Les fermetures d’abattoirs ne datent pas d’hier. « La France est passée de 270 à 180 abattoirs entre 2010 et 2020 », rappelle Boris Duflot, responsable du service économie de l’Institut de l’élevage. Mais la cadence va bon train. « Actuellement, on ferme un abattoir par mois », déplore Yves Fantou, président de Culture viande. Difficile de maintenir à flot des entreprises qui, pour certaines, ne fonctionnent que trois ou quatre jours sur cinq.

Fermeture de l’abattoir Charal de Sablé-sur-Sarthe

À chaque région sa structure bancale… En juin, c’est l’abattoir de Quintin dans les Côtes-d’Armor qui fermait ses portes. Dans le Gard, c’est celui d’Alès qui menace de fermeture. Les poids lourds du secteur ne sont pas épargnés. Début octobre, Charal annonçait la restructuration de son site historique de Sablé-sur-Sarthe. La filiale du groupe Bigard devrait fermer son abattoir sarthois d’ici l’été 2025 pour rediriger les volumes vers d’autres de ses structures. « Il n’y a pas de fatalité à disparaître, mais une obligation à s’adapter », résume Jean-Paul Bigard, président du groupe éponyme.

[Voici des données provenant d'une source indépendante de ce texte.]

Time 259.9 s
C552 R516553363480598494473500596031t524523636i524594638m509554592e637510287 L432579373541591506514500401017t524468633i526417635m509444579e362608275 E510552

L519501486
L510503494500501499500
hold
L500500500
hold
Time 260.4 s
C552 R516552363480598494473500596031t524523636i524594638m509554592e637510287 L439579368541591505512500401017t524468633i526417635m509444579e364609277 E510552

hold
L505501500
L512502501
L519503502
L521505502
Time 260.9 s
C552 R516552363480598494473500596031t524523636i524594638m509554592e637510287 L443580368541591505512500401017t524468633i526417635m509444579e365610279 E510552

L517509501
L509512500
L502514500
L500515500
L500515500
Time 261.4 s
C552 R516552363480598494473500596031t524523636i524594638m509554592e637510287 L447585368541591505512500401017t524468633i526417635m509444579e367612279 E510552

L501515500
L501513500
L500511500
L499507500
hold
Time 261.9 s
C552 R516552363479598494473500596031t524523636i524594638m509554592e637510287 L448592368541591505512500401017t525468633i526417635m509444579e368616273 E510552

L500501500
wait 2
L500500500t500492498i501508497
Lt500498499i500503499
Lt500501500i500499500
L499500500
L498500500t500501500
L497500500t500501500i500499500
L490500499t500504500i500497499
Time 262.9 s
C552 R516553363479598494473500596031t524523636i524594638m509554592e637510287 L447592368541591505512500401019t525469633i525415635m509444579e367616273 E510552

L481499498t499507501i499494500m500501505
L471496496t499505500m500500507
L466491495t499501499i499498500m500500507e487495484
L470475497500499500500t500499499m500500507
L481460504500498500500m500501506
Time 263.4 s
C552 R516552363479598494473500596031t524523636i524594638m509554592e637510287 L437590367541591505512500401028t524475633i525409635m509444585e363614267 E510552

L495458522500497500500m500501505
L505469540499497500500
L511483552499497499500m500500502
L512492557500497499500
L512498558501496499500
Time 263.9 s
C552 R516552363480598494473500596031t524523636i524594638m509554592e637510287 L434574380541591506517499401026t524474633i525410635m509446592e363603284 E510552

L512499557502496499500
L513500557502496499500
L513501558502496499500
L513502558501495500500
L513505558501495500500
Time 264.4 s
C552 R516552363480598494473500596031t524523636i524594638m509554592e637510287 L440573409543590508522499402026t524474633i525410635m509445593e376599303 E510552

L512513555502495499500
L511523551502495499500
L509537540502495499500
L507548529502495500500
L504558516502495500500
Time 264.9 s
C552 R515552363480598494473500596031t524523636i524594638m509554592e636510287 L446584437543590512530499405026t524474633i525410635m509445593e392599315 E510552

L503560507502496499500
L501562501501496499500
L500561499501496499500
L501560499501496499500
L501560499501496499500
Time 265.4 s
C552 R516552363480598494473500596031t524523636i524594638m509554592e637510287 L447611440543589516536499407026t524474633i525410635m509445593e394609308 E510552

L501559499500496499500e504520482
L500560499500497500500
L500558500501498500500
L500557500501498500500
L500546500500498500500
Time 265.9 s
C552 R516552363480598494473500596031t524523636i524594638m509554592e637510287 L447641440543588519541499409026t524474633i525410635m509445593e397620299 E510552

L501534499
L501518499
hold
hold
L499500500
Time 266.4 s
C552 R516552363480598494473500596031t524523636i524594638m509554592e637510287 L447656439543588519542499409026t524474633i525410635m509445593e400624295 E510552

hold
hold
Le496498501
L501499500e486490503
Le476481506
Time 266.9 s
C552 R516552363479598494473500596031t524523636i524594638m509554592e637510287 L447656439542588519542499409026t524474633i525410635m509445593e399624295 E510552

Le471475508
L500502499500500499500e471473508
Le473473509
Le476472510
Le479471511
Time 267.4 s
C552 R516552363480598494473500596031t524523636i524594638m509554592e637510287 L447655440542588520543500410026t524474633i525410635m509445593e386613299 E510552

Les difficultés rencontrées par les professionnels de la viande sont multiples. Le directeur de la Sicarev évoquait, entre autres, un « mur de charges ». Hausse du prix des gros bovins de près de 30 % en 2022, flambée du coût de l’électricité… Les transformateurs regrettent la faible répercussion des hausses de coût de production sur l’aval dans un contexte inflationniste. Les questions sociétales et normatives ne jouent pas en leur faveur « il faut quand même se rendre compte qu’on tourne à peu près à un audit par semaine actuellement dans les abattoirs », poursuit Ludovic Paccard.

Des restructurations inévitables

Alors, quelles solutions pour sortir de l’impasse ? Pour le président de la Sicarev, le jeune bovin constitue un gisement à exploiter. « Il faut capter une partie du million d’animaux qui franchissent les Alpes ou les Pyrénées chaque année. » Et pour cause, si l’autosuffisance française en viande bovine frise les 90 % en 2023, le taux d’autoapprovisionnement incluant les bovins vifs approche les 105 %. Mais la proposition ne fait pas consensus. Pour le capitaine du groupe Bigard, « attention au trompe-l’œil », avec une viande peu adaptée aux standards de consommation des ménages français.

L’adaptation des formats d’animaux produits apparaît également comme un enjeu. Restauration hors domicile, essor du haché… Jean-Paul Bigard insiste sur la nécessité de conformer la production aux attentes du marché pour permettre aux éleveurs de maintenir leurs marges. « Lorsqu’on donne nos besoins, on nous répond qu’il manque de viande et qu’il va falloir faire avec ce qu’il y a. Mais ça n’est pas comme ça qu’on construit de la valeur. »

Ça a toujours été la guerre.

D’autres voient le salut de la filière dans la loi Égalim, via la mise en place de contrats. Mais la contractualisation peine à convaincre le capitaine d’industrie. « Ça a toujours été la guerre », lance Jean-Paul Bigard, en évoquant ses relations entre l’amont et l’aval. Pour lui, la loi du marché reste la meilleure manière d’établir un prix de vente. Reste ensuite à la filière tout entière d’adapter ses outils industriels à la conjoncture. « On ne peut pas travailler comme avant avec des volumes de viande en moins. Il y a des restructurations, et il faut avoir le courage de s’y attaquer ».